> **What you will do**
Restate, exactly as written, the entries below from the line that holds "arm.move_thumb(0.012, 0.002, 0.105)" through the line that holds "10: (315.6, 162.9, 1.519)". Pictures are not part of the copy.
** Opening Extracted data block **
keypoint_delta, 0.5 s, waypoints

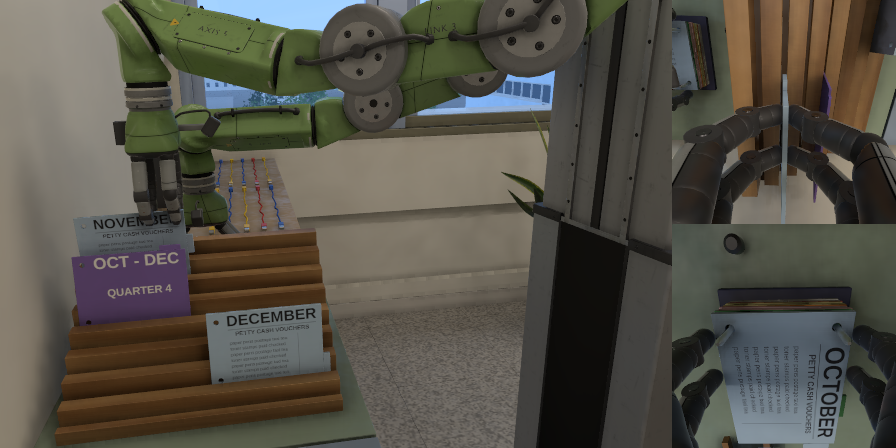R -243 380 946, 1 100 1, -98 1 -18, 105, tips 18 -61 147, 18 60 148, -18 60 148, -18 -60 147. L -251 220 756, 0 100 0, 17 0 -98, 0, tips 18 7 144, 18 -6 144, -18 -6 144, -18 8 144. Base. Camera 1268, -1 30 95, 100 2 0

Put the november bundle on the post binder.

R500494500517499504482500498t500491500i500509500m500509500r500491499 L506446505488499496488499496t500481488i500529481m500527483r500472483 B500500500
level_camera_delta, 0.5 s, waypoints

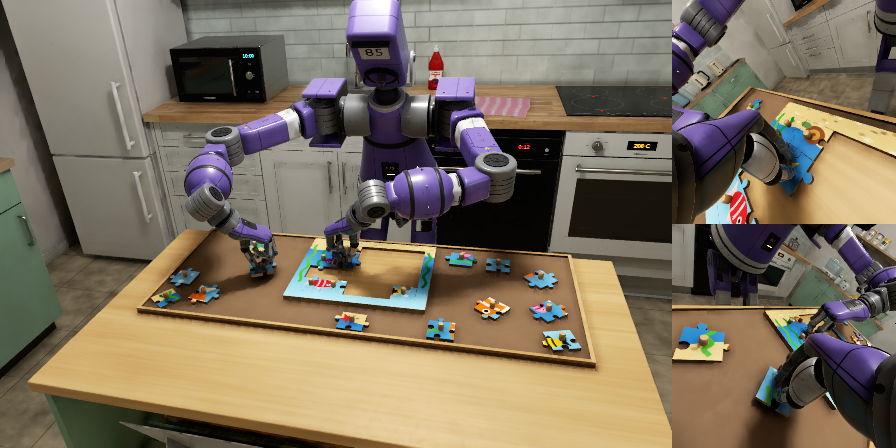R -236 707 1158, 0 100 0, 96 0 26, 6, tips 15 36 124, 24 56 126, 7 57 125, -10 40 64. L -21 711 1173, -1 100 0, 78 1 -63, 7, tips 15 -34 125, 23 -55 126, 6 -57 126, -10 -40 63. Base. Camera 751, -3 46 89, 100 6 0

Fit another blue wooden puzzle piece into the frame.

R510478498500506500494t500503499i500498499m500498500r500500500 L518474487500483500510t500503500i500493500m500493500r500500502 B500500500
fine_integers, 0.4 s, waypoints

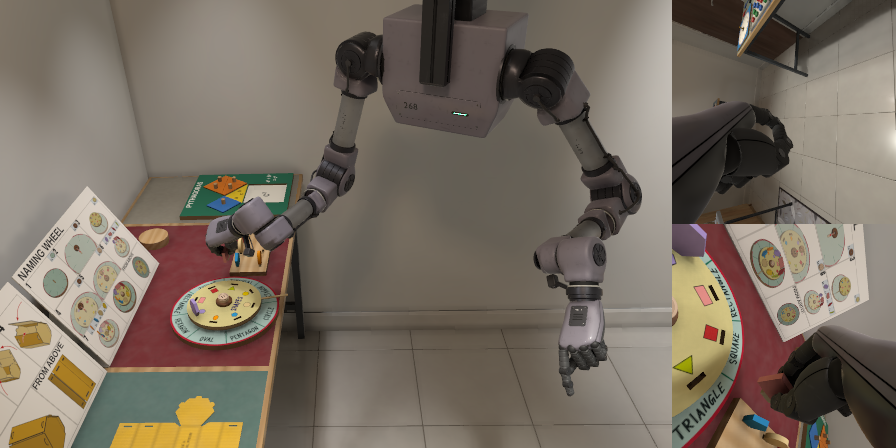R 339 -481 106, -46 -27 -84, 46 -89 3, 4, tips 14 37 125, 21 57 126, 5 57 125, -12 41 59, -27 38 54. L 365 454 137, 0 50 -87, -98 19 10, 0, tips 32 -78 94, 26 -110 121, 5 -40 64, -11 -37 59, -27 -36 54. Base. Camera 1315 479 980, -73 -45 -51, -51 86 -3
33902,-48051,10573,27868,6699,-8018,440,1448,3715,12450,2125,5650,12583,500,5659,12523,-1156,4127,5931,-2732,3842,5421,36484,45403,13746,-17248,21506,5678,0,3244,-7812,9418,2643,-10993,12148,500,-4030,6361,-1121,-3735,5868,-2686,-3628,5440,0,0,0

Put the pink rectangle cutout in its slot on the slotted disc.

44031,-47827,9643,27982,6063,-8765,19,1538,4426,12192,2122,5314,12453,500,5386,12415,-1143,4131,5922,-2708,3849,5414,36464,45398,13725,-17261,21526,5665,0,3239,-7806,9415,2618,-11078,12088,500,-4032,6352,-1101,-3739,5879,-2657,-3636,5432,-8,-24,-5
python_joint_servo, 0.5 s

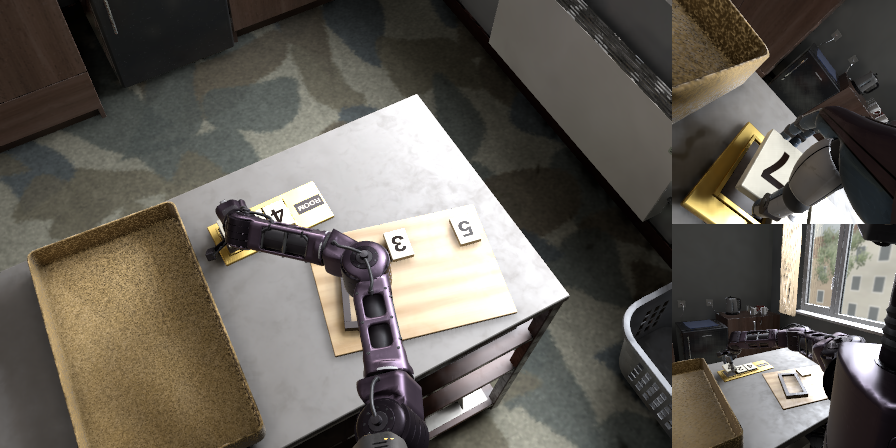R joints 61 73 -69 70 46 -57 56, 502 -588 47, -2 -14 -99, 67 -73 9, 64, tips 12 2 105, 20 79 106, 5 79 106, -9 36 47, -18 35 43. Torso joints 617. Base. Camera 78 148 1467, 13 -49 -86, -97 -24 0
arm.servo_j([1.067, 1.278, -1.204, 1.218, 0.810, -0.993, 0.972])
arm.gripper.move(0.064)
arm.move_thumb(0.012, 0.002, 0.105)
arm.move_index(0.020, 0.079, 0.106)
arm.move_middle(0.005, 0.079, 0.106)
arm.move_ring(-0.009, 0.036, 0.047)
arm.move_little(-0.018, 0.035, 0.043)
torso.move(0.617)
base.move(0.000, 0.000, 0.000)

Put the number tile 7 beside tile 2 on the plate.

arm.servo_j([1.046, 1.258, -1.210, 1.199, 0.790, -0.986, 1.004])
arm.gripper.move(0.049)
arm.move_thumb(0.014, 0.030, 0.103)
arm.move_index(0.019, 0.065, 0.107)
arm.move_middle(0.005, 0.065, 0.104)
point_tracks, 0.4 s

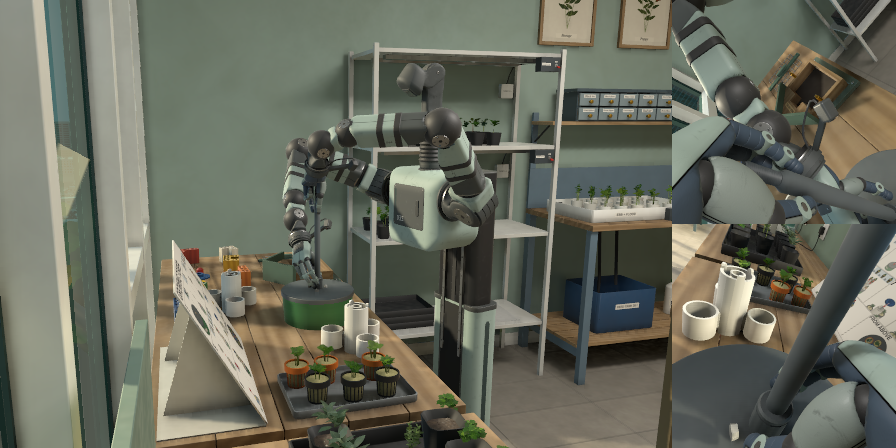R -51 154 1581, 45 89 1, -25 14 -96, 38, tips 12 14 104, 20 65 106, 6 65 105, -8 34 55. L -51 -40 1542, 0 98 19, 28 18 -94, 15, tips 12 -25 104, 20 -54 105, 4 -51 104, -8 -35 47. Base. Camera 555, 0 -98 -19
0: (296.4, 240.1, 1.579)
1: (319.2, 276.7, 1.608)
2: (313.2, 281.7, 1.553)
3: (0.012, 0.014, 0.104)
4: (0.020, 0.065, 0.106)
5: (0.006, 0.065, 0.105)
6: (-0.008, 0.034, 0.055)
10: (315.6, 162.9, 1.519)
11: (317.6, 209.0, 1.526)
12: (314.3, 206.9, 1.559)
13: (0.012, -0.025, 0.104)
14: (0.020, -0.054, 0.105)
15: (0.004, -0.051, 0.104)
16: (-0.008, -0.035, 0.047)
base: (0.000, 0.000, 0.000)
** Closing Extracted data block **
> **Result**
arm.move_thumb(0.012, 0.002, 0.105)
arm.move_index(0.020, 0.079, 0.106)
arm.move_middle(0.005, 0.079, 0.106)
arm.move_ring(-0.009, 0.036, 0.047)
arm.move_little(-0.018, 0.035, 0.043)
torso.move(0.617)
base.move(0.000, 0.000, 0.000)

Put the number tile 7 beside tile 2 on the plate.

arm.servo_j([1.046, 1.258, -1.210, 1.199, 0.790, -0.986, 1.004])
arm.gripper.move(0.049)
arm.move_thumb(0.014, 0.030, 0.103)
arm.move_index(0.019, 0.065, 0.107)
arm.move_middle(0.005, 0.065, 0.104)
point_tracks, 0.4 s

R -51 154 1581, 45 89 1, -25 14 -96, 38, tips 12 14 104, 20 65 106, 6 65 105, -8 34 55. L -51 -40 1542, 0 98 19, 28 18 -94, 15, tips 12 -25 104, 20 -54 105, 4 -51 104, -8 -35 47. Base. Camera 555, 0 -98 -19
0: (296.4, 240.1, 1.579)
1: (319.2, 276.7, 1.608)
2: (313.2, 281.7, 1.553)
3: (0.012, 0.014, 0.104)
4: (0.020, 0.065, 0.106)
5: (0.006, 0.065, 0.105)
6: (-0.008, 0.034, 0.055)
10: (315.6, 162.9, 1.519)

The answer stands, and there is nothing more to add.